Keeping a process plant operating effectively, efficiently and safely depends on a combination of people and automation. While many companies look for ways to train and develop their people, some consider their automation systems to be relatively static. Where systems function acceptably, they are often left alone and don’t receive the attention they should.
Entropy takes its toll and the process operates with a tolerable level of deterioration: maybe a few instruments don’t work as they should, maybe the operators can’t see a reading or two in the control room, but life and production go on with just enough maintenance to avoid catastrophic failure…at least for now.
In these situations, a simultaneous deterioration of the automation and safety systems can take place, along with an erosion of personnel skills. It’s subtle, but it can occur over time as a few instruments drift out of spec and a few key people may leave the company. Important personnel retire, find better jobs or get let go—and the result is a little less knowledge and experience on every shift.
The basic process control system (BPCS) is the first line of defense for safety. It should keep the process on an even keel to prevent upsets and react appropriately to abnormal situations. But if the BPCS isn’t as good as it should be due to a lack of attention and maintenance, and if the people running the plant have lost some of their tribal knowledge and skill as well, the safety instrumented system (SIS) takes on greater importance.

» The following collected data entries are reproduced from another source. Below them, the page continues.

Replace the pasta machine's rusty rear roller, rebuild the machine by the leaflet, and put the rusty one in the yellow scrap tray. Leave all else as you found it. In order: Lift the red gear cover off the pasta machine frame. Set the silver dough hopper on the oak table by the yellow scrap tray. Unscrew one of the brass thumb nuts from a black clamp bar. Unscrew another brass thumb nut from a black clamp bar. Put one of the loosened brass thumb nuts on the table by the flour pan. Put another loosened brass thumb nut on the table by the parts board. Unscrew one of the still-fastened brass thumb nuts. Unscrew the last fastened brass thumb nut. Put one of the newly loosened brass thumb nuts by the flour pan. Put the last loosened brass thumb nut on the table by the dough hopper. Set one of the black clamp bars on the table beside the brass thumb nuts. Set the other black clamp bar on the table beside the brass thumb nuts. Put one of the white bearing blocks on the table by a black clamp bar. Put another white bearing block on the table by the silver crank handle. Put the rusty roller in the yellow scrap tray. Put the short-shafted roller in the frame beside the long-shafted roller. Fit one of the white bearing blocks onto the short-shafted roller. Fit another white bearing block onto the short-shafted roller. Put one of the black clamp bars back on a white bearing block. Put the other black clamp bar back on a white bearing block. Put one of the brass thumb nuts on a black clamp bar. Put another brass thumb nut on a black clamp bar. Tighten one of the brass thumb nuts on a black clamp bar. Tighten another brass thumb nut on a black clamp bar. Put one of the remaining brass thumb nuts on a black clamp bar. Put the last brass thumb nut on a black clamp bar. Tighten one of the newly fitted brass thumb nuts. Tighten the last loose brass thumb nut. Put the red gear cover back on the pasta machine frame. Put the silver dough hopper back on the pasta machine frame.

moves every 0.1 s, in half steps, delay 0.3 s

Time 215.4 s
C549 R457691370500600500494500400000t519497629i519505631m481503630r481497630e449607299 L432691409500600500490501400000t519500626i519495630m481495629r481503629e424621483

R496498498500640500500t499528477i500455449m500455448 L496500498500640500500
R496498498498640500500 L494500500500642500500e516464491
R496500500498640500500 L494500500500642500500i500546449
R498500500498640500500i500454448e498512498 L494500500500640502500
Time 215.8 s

When the BPCS begins to weaken, incidents escalate more frequently and the SIS is much more likely to see action. If the SIS is robust, it should protect the facility and its people, but routine reliance on this last line of defense is never a sound strategy.
These situations make it especially critical to keep the BPCS and the SIS functioning as intended. In many respects, this attention can compensate for inexperienced operators as they come up to speed on the facility and its processes. When the BPCS is sound and well maintained, the operators and safety systems have less to do. They still need to be there, but they will be called upon less frequently as the process becomes more stable. And when operators are needed, effective HMI (human machine interface) will make their jobs much easier.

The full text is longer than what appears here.